Neurotrophins are required for development of the cochlear innervation and have been shown to protect neurons from damage due to toxins or other insults30,31,32. Supporting cells secrete brain-derived neurotrophic factor (BDNF) and neurotrophin-3 (NT3)33 during development and ablation of erbB in supporting cells results in aberrant innervation due to the lack of these secreted proteins. NT3 can regenerate cochlear synapses after acoustic overexposure when delivered locally in mice27. The reversal of synaptopathy by the antibody to RGMa is remarkable given the apparent inability of NT3 to effect the same recovery when administered after the insult34, and suggests that RGMa blocks access of growing fibers to the hair cells. Whether the reversal could be achieved at longer times remains unknown and will require us to characterize the latest effective time point of anti-RGMa administration after synaptopathic noise exposure. There is potentially a long therapeutic window for the treatment of synaptopathy because spiral ganglion neurons survive for months (in animal models) and years (in humans) after the causative insult. However, determining the most appropriate dose and mode of administration of the antibody would require further investigation.
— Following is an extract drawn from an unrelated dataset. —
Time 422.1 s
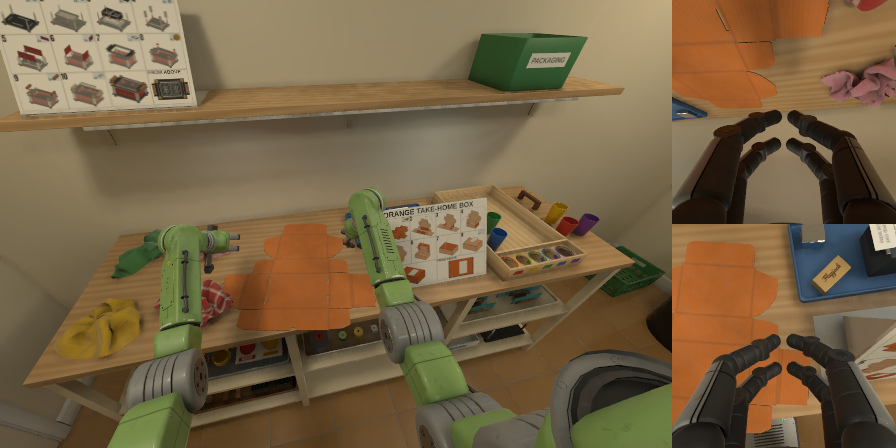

RGMa is an axonal guidance molecule and like netrins and ephrins has primarily been studied in the developing nervous system; we and others have recently showed that RGMa and neogenin1 are expressed in postnatal tissue8. Neogenin1 and RGMa are upregulated after damage21,35. We previously showed in an in vitro model of newborn cochlear reinnervation that RGMa antibody had an effect on neurite growth and synaptogenesis8 and now extend that observation in a newborn and an adult model of synaptic loss. Upregulation of RGMa in spinal cord injury results in a block to regrowth of motor neurons, but treatment with anti-RGMa antibody could overcome this inhibition21. Synaptic loss is thought to play a role in declining cognitive function in Alzheimer’s disease36,37, and anti-RGMa had an effect on neural growth and connectivity in multiple sclerosis and spinal cord injury3,21. Intracellular signaling elicited by neurotrophins is mediated in part by protein prenylation38, suggesting a link between neurotrophins and RGMa which has been shown to act through a prenylation pathway1. We used an anti-human RGMa antibody that was raised against the C-terminal sequence of human RGMa21,35. Neutralization of RGMa by delivery of C-terminal antibodies has been demonstrated to promote axonal growth in models of spinal cord trauma in rats21,35 and monkeys39.

The reversal of synaptic loss in the sensory neurons by anti-RGMa may have implications for other neurodegenerative disorders involving synaptic loss, as well as for an understanding of mechanisms of synaptic modulation important for neural plasticity. The effect on cochlear synaptic loss indicates that anti-RGMa could be used for the treatment of sensorineural hearing loss with cochlear neuropathy and could thus have translational implications for hearing loss. Hidden hearing loss results in compromised ability to understand words in a noisy background and has been implicated in tinnitus and hyperacusis. Further development of a treatment is therefore warranted and will require studies to determine optimal dosing after synaptopathic noise exposure either as a discrete event or a lifetime of smaller insults.